Embryonic Cells Fight to the Death in Competition to Become Part of the Organism

It's a battle to the death for embryonic cells in the early stages of mammalian development, and only the strongest will survive, according to Spanish researchers at the Centro Nacional de Investigaciones Cardiovasculares (CNIC) who have found that through this battle, the less active of these cells are eliminated by their stronger sisters.

This phenomenon, termed cell competition, occurs in a defined time window, between days three and seven in the development of mice.

During this period, all embryonic cells compete with each other, as explained by Dr. Cristina Claveria, first author of the study, and Dr. Miguel Torres, director of this work and head of the Department of Cardiovascular Development and Repair at CNIC.

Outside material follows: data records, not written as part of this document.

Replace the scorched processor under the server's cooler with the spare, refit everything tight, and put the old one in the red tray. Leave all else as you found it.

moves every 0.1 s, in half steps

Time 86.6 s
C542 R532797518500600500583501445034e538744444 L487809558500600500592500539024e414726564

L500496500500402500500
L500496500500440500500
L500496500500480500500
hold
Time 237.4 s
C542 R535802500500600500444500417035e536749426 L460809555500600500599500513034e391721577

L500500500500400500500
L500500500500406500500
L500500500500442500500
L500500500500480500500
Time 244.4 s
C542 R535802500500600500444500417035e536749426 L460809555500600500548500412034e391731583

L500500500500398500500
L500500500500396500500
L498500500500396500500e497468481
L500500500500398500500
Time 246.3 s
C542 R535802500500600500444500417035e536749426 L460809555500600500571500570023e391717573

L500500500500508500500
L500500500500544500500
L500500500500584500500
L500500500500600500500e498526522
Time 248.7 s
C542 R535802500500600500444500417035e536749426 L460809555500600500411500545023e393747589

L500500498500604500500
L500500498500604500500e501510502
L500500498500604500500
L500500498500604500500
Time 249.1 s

"Thanks to cell competition, the developing organism optimizes itself by selecting the cells theoretically more capable of supporting vital functions throughout the life of the new individual," Claveria said in a press release.

According to the authors, this process is particularly key for long-lived organisms, such as humans, in which the functionality of their tissues must be maintained for an extended period of time.

Torres further explains that when cell competition is prevented, cells that normally would have lost the battle go on to contribute to the organism.

"We think, however, that this organism will probably be less capable than the one which would have been formed under normal circumstances," he said.

As it turns out, the researchers are able to determine in advance which cells will win this battle based on their levels of Myc protein, an important controller of cell metabolic capacity. Those with more of it survived, while those with less consistently lost. In addition, using a new technique developed for the production of genetic mosaics, they are capable of manipulating cells' level of the protein and, in doing so, alter the outcome of the fight.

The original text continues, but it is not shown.